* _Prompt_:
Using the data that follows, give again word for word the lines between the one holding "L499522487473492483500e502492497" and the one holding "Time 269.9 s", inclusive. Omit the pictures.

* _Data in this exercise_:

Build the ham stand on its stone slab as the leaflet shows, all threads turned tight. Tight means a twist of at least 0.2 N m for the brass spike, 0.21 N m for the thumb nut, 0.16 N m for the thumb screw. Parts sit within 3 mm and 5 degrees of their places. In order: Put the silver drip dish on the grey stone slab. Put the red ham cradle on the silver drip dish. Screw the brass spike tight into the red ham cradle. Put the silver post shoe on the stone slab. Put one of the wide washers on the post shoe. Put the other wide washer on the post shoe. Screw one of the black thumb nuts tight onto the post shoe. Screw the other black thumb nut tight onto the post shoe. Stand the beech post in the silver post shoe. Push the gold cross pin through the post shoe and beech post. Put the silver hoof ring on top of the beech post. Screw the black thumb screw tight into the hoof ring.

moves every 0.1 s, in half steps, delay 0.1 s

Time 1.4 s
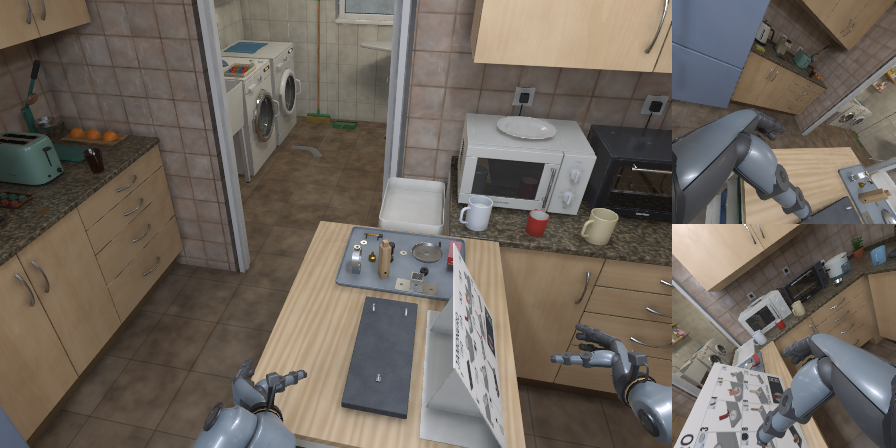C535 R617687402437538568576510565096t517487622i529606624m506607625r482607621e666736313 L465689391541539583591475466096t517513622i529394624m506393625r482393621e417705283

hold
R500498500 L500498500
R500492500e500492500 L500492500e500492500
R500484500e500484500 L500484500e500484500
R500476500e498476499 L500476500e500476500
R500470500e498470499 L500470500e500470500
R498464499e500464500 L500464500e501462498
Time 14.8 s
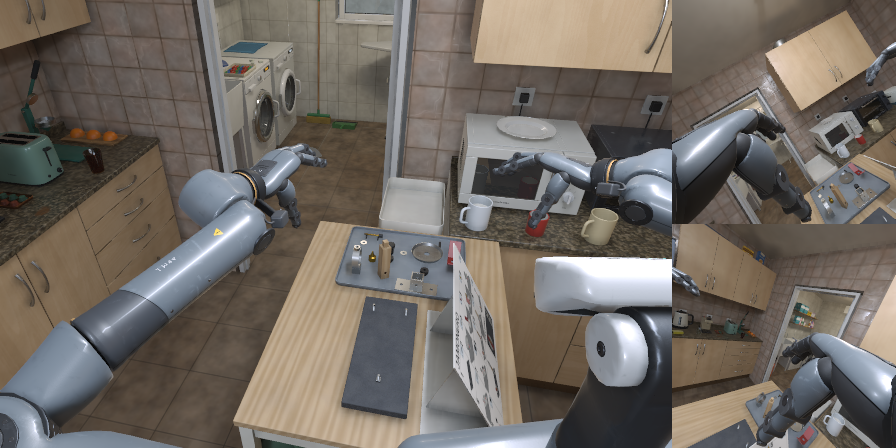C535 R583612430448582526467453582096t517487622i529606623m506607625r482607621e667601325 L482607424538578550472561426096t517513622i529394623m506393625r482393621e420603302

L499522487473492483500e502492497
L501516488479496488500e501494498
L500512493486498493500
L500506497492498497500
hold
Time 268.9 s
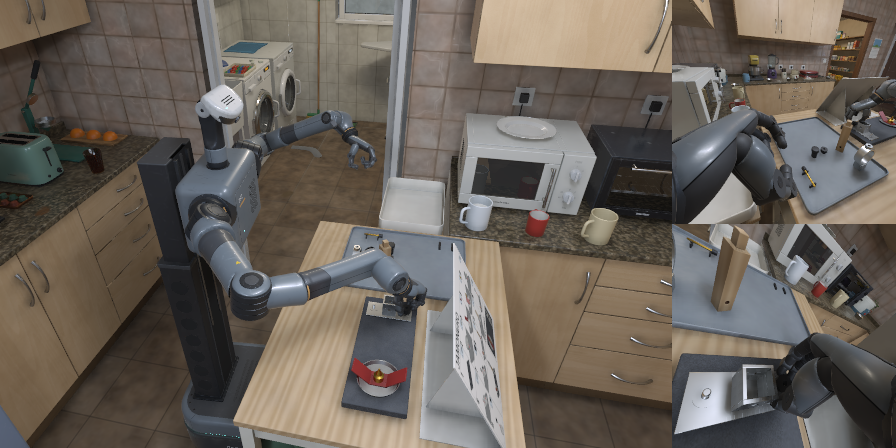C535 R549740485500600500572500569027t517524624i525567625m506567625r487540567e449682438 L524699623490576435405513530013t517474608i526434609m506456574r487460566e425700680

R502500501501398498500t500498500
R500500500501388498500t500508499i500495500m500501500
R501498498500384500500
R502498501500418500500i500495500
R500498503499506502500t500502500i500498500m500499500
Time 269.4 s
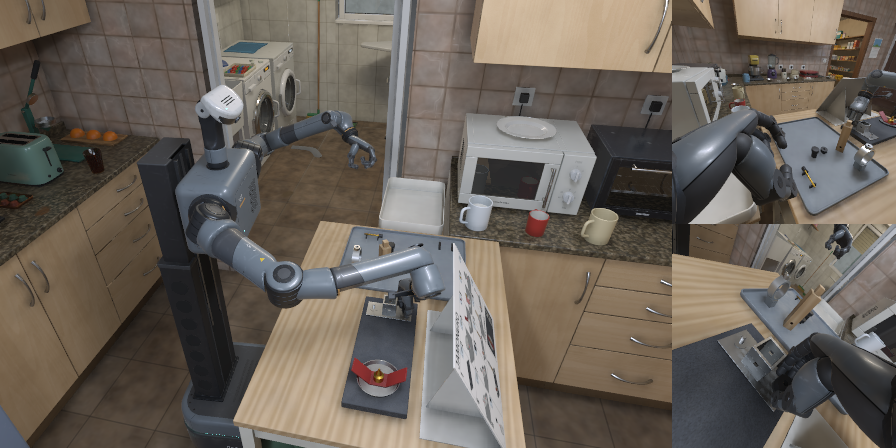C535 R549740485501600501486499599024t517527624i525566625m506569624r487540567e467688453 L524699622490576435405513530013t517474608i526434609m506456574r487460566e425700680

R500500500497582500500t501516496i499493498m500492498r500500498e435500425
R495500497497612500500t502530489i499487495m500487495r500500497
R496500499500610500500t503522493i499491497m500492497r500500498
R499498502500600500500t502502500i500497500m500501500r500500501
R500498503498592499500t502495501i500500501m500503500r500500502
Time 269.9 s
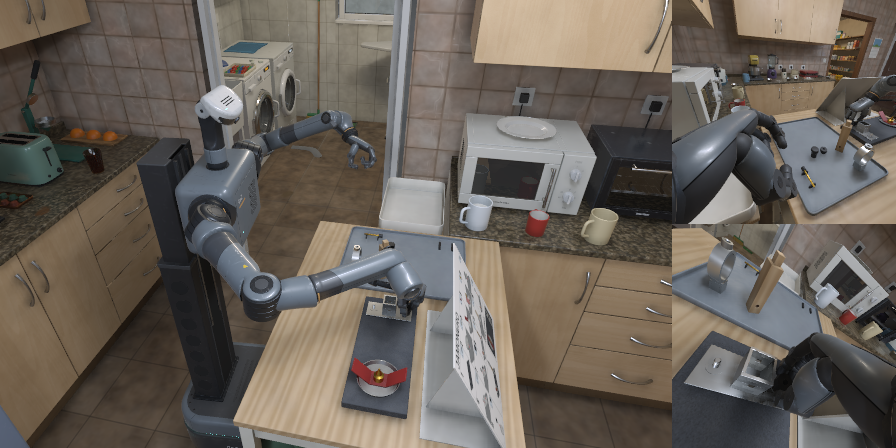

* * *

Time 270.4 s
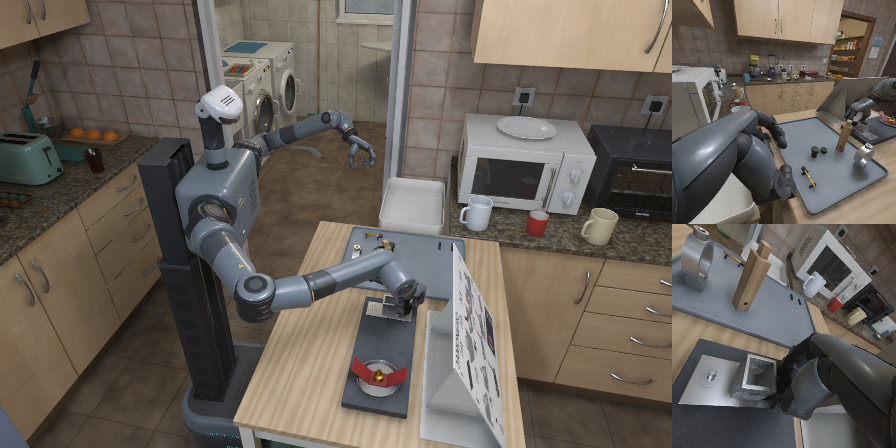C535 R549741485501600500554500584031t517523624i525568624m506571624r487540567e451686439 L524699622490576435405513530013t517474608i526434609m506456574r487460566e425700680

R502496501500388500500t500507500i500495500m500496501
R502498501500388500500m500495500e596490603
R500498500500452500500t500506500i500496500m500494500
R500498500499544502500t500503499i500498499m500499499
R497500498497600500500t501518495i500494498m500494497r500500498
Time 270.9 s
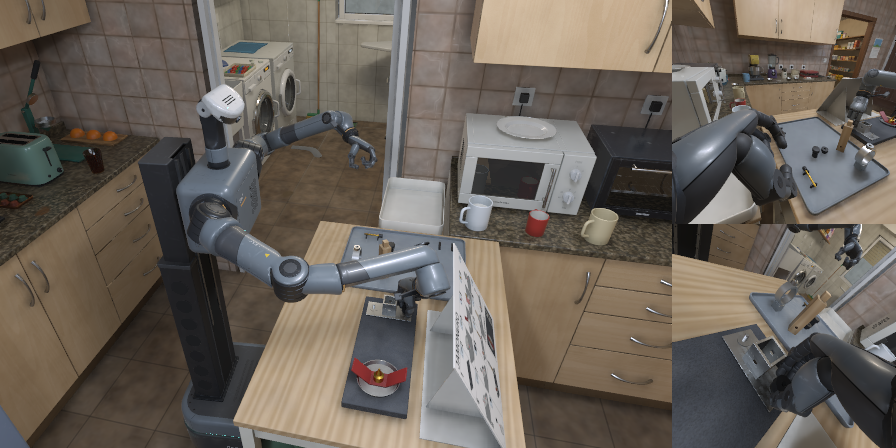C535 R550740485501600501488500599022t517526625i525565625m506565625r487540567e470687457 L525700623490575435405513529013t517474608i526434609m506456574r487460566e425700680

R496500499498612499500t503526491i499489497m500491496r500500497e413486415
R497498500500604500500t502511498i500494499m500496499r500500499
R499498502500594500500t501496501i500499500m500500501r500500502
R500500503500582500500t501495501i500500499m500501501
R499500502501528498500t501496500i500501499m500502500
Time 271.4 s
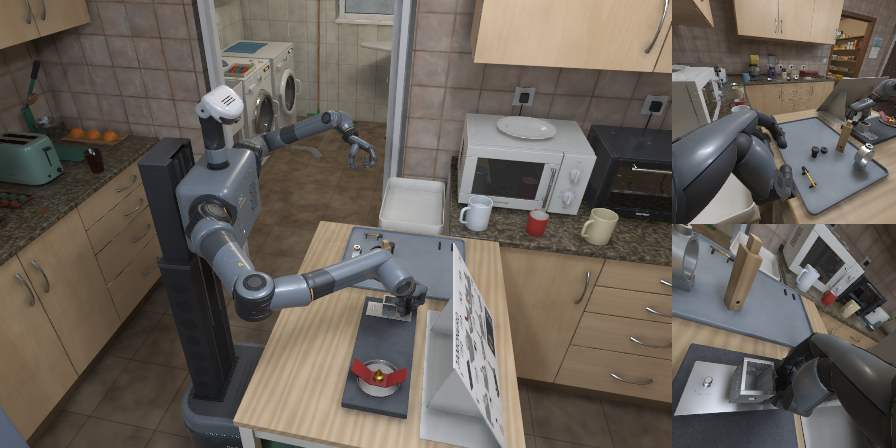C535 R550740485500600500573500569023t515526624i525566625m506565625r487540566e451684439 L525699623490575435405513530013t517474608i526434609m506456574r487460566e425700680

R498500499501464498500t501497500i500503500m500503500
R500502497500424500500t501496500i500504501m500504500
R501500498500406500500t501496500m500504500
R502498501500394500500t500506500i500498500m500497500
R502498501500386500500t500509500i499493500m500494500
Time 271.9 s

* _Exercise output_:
L499522487473492483500e502492497
L501516488479496488500e501494498
L500512493486498493500
L500506497492498497500
hold
Time 268.9 s
C535 R549740485500600500572500569027t517524624i525567625m506567625r487540567e449682438 L524699623490576435405513530013t517474608i526434609m506456574r487460566e425700680

R502500501501398498500t500498500
R500500500501388498500t500508499i500495500m500501500
R501498498500384500500
R502498501500418500500i500495500
R500498503499506502500t500502500i500498500m500499500
Time 269.4 s
C535 R549740485501600501486499599024t517527624i525566625m506569624r487540567e467688453 L524699622490576435405513530013t517474608i526434609m506456574r487460566e425700680

R500500500497582500500t501516496i499493498m500492498r500500498e435500425
R495500497497612500500t502530489i499487495m500487495r500500497
R496500499500610500500t503522493i499491497m500492497r500500498
R499498502500600500500t502502500i500497500m500501500r500500501
R500498503498592499500t502495501i500500501m500503500r500500502
Time 269.9 s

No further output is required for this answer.